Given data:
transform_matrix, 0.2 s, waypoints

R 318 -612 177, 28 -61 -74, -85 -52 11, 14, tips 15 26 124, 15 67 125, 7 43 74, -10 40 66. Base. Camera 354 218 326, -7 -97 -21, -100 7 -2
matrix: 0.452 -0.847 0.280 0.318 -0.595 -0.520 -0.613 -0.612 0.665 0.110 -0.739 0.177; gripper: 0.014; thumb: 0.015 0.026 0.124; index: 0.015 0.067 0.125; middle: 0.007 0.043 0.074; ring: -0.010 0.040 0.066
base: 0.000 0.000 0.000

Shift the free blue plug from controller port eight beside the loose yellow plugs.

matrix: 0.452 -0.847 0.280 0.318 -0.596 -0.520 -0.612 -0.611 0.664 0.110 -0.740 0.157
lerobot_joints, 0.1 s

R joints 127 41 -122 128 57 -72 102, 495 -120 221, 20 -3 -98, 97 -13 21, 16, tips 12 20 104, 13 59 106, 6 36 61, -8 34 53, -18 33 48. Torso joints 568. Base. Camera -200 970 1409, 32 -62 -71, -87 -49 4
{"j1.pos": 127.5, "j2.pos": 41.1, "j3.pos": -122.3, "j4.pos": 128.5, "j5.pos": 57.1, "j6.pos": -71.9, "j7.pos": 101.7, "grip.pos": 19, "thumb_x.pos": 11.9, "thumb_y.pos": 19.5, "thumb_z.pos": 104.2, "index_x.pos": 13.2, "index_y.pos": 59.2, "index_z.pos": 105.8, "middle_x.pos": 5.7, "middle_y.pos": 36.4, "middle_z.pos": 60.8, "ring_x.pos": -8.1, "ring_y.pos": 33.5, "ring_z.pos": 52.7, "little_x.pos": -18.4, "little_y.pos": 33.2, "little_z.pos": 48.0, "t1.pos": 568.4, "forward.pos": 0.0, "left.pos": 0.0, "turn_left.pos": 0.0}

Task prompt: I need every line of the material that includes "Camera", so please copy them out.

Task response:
R 318 -612 177, 28 -61 -74, -85 -52 11, 14, tips 15 26 124, 15 67 125, 7 43 74, -10 40 66. Base. Camera 354 218 326, -7 -97 -21, -100 7 -2
R joints 127 41 -122 128 57 -72 102, 495 -120 221, 20 -3 -98, 97 -13 21, 16, tips 12 20 104, 13 59 106, 6 36 61, -8 34 53, -18 33 48. Torso joints 568. Base. Camera -200 970 1409, 32 -62 -71, -87 -49 4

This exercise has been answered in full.